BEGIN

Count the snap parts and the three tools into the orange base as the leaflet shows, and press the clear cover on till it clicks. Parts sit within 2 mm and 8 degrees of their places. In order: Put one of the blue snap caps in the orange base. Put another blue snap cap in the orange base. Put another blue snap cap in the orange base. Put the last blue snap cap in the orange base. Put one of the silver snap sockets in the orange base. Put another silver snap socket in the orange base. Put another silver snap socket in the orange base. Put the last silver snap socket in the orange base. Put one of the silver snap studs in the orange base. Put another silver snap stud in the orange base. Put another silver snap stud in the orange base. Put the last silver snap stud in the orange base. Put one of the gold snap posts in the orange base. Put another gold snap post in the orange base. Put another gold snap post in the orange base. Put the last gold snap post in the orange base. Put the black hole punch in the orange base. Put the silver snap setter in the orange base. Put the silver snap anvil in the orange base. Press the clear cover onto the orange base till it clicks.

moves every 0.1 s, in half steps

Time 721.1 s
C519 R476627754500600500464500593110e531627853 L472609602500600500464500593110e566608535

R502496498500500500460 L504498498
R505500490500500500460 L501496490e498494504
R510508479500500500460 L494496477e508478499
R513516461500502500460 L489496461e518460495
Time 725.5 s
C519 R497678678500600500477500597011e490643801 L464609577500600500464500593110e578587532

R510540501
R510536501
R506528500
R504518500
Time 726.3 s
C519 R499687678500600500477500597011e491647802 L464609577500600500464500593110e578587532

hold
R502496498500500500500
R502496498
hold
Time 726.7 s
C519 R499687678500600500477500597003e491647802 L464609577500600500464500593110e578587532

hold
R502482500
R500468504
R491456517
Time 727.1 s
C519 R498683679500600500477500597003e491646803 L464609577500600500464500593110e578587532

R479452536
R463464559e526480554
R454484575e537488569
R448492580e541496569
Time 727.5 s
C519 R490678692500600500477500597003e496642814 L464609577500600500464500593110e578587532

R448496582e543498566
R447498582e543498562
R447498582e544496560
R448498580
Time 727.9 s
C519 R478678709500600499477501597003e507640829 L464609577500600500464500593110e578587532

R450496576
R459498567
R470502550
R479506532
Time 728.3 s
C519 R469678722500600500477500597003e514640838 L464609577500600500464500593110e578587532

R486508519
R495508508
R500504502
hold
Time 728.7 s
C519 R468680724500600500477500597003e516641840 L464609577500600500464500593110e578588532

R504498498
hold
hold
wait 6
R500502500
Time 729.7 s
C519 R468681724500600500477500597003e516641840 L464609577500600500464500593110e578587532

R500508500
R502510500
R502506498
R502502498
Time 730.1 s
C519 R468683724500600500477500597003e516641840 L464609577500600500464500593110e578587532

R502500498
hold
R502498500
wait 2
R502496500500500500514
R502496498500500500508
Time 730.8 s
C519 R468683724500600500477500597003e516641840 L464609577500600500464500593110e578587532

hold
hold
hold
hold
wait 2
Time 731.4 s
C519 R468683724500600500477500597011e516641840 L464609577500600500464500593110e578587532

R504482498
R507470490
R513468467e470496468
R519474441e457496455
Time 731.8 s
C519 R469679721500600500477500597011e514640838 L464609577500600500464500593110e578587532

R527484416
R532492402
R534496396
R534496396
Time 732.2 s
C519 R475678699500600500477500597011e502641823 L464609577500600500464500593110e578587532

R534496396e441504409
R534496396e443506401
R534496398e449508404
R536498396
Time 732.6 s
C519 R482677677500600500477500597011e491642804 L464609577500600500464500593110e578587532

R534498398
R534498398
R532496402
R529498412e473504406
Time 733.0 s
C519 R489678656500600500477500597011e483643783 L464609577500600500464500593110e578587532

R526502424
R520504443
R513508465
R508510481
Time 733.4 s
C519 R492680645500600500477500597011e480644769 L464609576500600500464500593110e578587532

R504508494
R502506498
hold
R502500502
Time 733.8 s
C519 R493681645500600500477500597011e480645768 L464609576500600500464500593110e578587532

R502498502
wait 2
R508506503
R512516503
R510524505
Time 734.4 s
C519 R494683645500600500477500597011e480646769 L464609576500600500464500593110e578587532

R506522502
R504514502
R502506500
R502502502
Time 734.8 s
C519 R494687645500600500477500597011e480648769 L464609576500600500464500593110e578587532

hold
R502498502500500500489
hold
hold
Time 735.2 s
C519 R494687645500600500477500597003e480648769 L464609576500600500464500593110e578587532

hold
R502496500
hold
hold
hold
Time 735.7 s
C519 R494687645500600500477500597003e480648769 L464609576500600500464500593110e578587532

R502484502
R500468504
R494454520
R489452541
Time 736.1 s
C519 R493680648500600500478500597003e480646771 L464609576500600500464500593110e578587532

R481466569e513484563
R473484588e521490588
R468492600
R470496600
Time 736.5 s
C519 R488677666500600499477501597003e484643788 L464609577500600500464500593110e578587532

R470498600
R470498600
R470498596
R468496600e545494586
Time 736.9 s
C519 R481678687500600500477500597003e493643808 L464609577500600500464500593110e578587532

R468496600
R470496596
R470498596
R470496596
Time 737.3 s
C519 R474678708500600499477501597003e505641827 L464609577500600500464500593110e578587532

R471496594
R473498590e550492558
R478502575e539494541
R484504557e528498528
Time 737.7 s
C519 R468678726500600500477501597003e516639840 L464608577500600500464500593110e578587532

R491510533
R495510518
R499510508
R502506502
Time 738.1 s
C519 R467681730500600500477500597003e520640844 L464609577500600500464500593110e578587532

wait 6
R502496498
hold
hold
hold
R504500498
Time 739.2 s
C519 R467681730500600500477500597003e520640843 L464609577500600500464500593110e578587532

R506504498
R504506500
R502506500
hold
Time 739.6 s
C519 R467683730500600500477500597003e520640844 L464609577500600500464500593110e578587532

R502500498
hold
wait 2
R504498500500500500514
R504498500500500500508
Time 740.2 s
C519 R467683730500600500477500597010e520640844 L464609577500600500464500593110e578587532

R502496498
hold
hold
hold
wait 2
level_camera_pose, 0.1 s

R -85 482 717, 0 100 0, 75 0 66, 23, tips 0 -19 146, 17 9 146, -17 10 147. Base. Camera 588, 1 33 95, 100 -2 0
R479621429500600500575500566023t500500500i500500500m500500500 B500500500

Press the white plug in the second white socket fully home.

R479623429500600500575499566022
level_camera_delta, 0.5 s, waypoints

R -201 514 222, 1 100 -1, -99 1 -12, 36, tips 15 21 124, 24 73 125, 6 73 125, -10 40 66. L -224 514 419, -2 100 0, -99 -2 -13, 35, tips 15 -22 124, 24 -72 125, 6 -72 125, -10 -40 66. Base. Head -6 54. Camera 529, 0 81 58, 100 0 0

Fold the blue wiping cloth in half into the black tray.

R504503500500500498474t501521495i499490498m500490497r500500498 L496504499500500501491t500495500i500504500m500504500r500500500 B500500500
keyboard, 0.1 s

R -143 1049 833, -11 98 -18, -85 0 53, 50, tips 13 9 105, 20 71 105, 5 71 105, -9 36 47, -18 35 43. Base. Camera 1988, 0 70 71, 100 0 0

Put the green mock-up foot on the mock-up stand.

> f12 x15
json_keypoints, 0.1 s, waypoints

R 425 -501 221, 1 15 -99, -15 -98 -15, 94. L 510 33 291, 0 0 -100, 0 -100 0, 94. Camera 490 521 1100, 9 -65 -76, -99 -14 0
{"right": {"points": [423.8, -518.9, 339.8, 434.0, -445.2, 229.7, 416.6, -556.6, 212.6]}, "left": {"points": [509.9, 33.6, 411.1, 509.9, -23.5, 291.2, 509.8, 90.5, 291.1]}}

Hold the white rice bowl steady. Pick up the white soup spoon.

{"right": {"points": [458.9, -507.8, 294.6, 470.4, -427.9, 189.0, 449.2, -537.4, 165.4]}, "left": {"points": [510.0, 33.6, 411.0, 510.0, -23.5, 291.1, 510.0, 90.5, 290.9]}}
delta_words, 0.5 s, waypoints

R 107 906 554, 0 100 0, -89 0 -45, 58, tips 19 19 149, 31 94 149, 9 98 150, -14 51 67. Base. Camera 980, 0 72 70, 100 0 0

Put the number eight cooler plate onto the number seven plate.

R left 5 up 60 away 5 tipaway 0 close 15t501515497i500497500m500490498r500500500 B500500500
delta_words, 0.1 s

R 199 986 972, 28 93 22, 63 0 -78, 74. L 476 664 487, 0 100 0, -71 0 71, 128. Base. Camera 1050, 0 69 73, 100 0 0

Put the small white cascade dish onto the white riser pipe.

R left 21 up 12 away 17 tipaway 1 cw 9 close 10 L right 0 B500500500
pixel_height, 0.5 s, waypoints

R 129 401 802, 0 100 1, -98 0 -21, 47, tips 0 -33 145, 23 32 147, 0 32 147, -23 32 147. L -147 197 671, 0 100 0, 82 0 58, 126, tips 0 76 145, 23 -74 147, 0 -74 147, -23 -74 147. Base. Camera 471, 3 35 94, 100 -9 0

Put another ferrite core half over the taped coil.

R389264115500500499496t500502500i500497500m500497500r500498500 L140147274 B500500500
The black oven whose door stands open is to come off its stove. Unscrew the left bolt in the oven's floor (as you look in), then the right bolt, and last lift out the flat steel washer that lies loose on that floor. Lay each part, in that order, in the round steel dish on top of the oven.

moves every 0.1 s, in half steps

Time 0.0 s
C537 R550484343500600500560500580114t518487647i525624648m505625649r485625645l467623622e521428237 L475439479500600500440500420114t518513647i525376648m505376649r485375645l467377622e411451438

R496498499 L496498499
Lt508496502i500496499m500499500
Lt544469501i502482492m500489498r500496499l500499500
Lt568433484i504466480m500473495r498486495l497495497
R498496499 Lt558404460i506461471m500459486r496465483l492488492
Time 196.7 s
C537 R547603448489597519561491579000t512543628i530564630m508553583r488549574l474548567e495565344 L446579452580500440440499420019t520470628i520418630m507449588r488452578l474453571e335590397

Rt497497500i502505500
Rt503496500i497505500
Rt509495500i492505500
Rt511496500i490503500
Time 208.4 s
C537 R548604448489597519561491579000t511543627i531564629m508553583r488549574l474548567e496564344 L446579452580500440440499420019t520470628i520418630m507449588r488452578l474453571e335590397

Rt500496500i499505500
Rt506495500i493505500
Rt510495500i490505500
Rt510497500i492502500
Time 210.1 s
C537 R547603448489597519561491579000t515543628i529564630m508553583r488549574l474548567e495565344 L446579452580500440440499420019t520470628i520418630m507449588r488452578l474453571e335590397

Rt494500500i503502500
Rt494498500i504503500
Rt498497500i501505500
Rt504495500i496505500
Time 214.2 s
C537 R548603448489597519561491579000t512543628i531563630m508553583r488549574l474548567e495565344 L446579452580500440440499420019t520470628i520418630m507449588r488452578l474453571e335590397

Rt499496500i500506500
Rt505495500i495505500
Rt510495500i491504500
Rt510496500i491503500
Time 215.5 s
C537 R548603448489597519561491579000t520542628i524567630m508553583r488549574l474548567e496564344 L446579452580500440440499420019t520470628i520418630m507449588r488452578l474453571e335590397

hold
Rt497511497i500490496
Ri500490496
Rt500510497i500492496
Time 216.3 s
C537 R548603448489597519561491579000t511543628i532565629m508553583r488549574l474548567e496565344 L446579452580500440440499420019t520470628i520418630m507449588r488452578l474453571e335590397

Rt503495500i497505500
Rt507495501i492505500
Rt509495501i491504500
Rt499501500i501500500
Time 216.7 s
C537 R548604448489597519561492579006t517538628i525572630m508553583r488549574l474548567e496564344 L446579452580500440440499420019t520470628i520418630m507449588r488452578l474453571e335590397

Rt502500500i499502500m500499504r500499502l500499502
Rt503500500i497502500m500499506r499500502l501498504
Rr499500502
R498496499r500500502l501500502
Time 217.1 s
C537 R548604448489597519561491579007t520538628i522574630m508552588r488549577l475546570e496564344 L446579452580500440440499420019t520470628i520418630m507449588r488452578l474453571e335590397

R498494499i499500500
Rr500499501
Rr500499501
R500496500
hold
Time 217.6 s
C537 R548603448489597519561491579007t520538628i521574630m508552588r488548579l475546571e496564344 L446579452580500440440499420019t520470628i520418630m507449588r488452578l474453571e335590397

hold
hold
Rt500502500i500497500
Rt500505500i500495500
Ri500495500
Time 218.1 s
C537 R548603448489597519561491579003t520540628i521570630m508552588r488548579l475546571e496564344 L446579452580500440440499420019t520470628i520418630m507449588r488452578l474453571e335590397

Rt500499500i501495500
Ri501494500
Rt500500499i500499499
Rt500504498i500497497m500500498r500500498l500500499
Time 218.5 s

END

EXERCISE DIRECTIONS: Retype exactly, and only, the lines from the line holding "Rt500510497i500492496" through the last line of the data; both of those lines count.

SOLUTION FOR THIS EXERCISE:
Rt500510497i500492496
Time 216.3 s
C537 R548603448489597519561491579000t511543628i532565629m508553583r488549574l474548567e496565344 L446579452580500440440499420019t520470628i520418630m507449588r488452578l474453571e335590397

Rt503495500i497505500
Rt507495501i492505500
Rt509495501i491504500
Rt499501500i501500500
Time 216.7 s
C537 R548604448489597519561492579006t517538628i525572630m508553583r488549574l474548567e496564344 L446579452580500440440499420019t520470628i520418630m507449588r488452578l474453571e335590397

Rt502500500i499502500m500499504r500499502l500499502
Rt503500500i497502500m500499506r499500502l501498504
Rr499500502
R498496499r500500502l501500502
Time 217.1 s
C537 R548604448489597519561491579007t520538628i522574630m508552588r488549577l475546570e496564344 L446579452580500440440499420019t520470628i520418630m507449588r488452578l474453571e335590397

R498494499i499500500
Rr500499501
Rr500499501
R500496500
hold
Time 217.6 s
C537 R548603448489597519561491579007t520538628i521574630m508552588r488548579l475546571e496564344 L446579452580500440440499420019t520470628i520418630m507449588r488452578l474453571e335590397

hold
hold
Rt500502500i500497500
Rt500505500i500495500
Ri500495500
Time 218.1 s
C537 R548603448489597519561491579003t520540628i521570630m508552588r488548579l475546571e496564344 L446579452580500440440499420019t520470628i520418630m507449588r488452578l474453571e335590397

Rt500499500i501495500
Ri501494500
Rt500500499i500499499
Rt500504498i500497497m500500498r500500498l500500499
Time 218.5 s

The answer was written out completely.